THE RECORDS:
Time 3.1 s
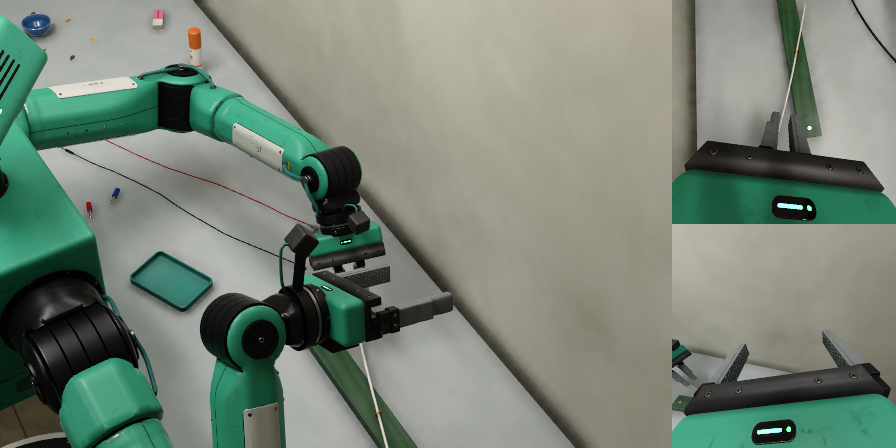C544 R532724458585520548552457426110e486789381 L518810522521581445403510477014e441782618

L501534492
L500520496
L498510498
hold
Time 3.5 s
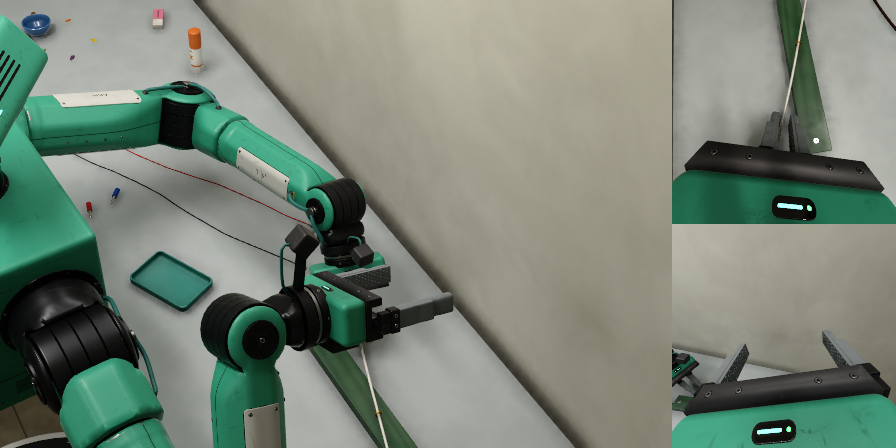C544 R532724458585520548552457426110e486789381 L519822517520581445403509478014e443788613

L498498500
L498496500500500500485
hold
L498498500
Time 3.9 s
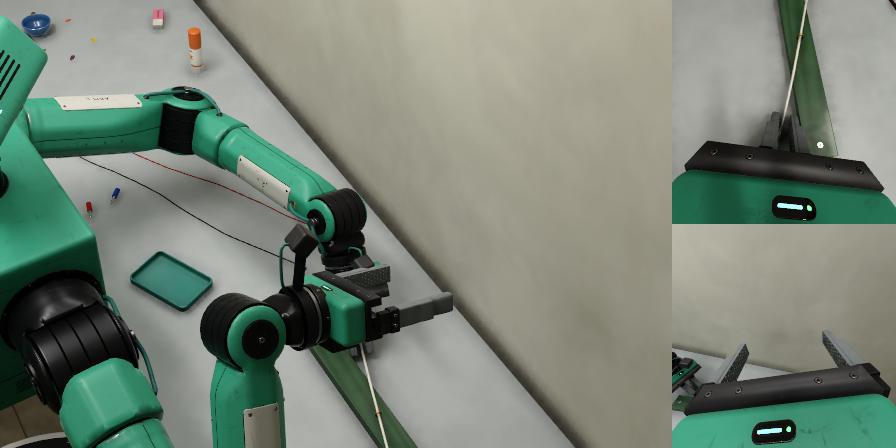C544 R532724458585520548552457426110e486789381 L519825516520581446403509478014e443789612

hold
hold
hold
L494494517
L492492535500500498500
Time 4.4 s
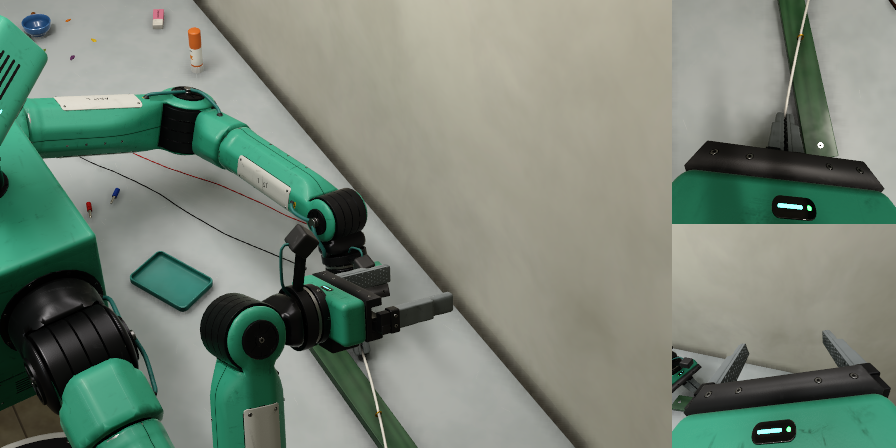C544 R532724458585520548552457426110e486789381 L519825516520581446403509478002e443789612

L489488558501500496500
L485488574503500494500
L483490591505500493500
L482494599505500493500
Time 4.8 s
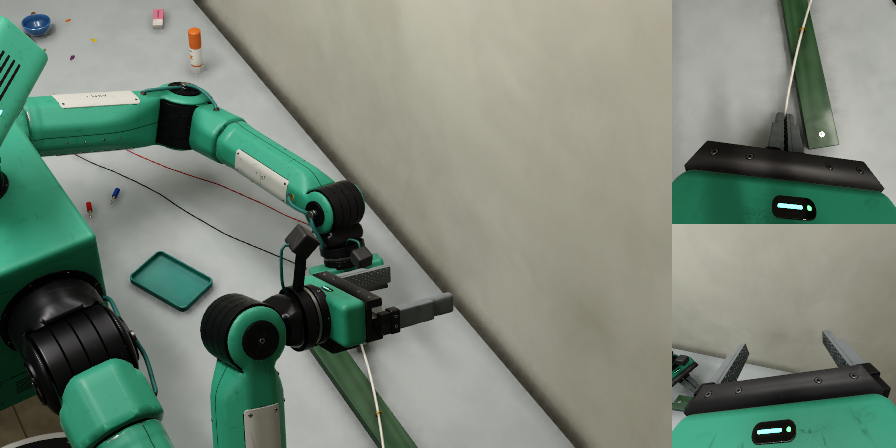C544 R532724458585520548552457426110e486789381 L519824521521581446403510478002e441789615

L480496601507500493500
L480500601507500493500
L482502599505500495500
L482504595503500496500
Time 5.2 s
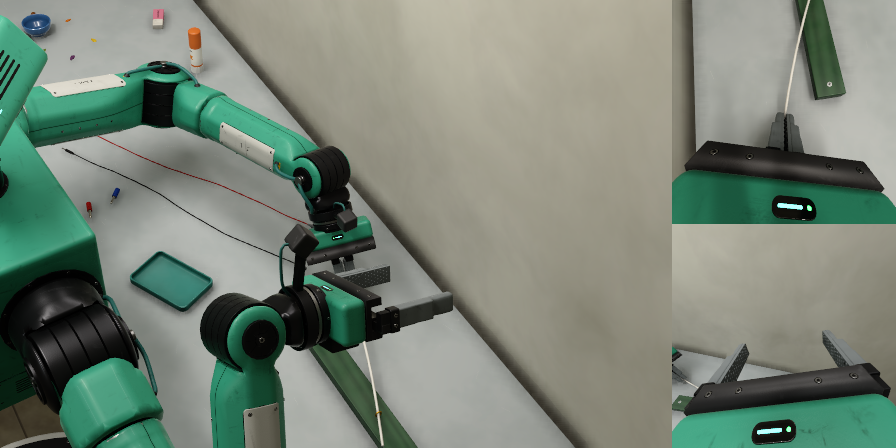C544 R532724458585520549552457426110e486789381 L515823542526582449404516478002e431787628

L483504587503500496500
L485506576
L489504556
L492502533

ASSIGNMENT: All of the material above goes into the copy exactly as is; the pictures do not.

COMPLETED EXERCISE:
Time 3.1 s
C544 R532724458585520548552457426110e486789381 L518810522521581445403510477014e441782618

L501534492
L500520496
L498510498
hold
Time 3.5 s
C544 R532724458585520548552457426110e486789381 L519822517520581445403509478014e443788613

L498498500
L498496500500500500485
hold
L498498500
Time 3.9 s
C544 R532724458585520548552457426110e486789381 L519825516520581446403509478014e443789612

hold
hold
hold
L494494517
L492492535500500498500
Time 4.4 s
C544 R532724458585520548552457426110e486789381 L519825516520581446403509478002e443789612

L489488558501500496500
L485488574503500494500
L483490591505500493500
L482494599505500493500
Time 4.8 s
C544 R532724458585520548552457426110e486789381 L519824521521581446403510478002e441789615

L480496601507500493500
L480500601507500493500
L482502599505500495500
L482504595503500496500
Time 5.2 s
C544 R532724458585520549552457426110e486789381 L515823542526582449404516478002e431787628

L483504587503500496500
L485506576
L489504556
L492502533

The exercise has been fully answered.